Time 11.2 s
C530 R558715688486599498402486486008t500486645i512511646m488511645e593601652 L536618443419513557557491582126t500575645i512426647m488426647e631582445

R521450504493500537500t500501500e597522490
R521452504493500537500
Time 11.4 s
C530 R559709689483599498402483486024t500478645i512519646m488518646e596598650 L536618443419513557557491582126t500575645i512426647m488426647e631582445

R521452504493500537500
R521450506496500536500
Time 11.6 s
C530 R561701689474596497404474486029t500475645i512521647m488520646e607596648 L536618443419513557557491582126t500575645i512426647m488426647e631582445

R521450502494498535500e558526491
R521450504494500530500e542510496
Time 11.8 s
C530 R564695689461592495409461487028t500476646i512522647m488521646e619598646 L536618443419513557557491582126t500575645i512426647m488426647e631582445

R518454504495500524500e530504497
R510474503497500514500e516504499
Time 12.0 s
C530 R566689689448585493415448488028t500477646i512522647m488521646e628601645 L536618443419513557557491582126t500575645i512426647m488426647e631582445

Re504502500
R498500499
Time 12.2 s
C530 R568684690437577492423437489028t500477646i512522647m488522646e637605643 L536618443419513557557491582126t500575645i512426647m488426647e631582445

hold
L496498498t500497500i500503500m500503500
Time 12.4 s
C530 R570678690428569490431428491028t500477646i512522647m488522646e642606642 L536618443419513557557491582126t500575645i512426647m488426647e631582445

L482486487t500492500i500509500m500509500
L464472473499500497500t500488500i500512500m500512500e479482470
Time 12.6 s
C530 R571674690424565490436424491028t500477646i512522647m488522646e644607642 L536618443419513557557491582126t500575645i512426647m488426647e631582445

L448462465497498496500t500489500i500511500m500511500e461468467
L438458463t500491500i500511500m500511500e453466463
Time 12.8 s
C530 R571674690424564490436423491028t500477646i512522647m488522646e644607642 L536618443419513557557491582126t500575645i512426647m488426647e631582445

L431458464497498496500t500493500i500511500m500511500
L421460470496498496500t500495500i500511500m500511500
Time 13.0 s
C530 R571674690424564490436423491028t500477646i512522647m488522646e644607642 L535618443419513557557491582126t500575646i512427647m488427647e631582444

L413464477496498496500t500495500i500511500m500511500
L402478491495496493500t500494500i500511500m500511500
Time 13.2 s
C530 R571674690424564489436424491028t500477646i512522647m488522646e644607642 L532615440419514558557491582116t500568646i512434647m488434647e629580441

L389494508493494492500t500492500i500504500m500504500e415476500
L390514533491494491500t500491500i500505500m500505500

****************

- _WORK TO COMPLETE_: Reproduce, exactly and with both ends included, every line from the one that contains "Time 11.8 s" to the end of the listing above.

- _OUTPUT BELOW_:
Time 11.8 s
C530 R564695689461592495409461487028t500476646i512522647m488521646e619598646 L536618443419513557557491582126t500575645i512426647m488426647e631582445

R518454504495500524500e530504497
R510474503497500514500e516504499
Time 12.0 s
C530 R566689689448585493415448488028t500477646i512522647m488521646e628601645 L536618443419513557557491582126t500575645i512426647m488426647e631582445

Re504502500
R498500499
Time 12.2 s
C530 R568684690437577492423437489028t500477646i512522647m488522646e637605643 L536618443419513557557491582126t500575645i512426647m488426647e631582445

hold
L496498498t500497500i500503500m500503500
Time 12.4 s
C530 R570678690428569490431428491028t500477646i512522647m488522646e642606642 L536618443419513557557491582126t500575645i512426647m488426647e631582445

L482486487t500492500i500509500m500509500
L464472473499500497500t500488500i500512500m500512500e479482470
Time 12.6 s
C530 R571674690424565490436424491028t500477646i512522647m488522646e644607642 L536618443419513557557491582126t500575645i512426647m488426647e631582445

L448462465497498496500t500489500i500511500m500511500e461468467
L438458463t500491500i500511500m500511500e453466463
Time 12.8 s
C530 R571674690424564490436423491028t500477646i512522647m488522646e644607642 L536618443419513557557491582126t500575645i512426647m488426647e631582445

L431458464497498496500t500493500i500511500m500511500
L421460470496498496500t500495500i500511500m500511500
Time 13.0 s
C530 R571674690424564490436423491028t500477646i512522647m488522646e644607642 L535618443419513557557491582126t500575646i512427647m488427647e631582444

L413464477496498496500t500495500i500511500m500511500
L402478491495496493500t500494500i500511500m500511500
Time 13.2 s
C530 R571674690424564489436424491028t500477646i512522647m488522646e644607642 L532615440419514558557491582116t500568646i512434647m488434647e629580441

L389494508493494492500t500492500i500504500m500504500e415476500
L390514533491494491500t500491500i500505500m500505500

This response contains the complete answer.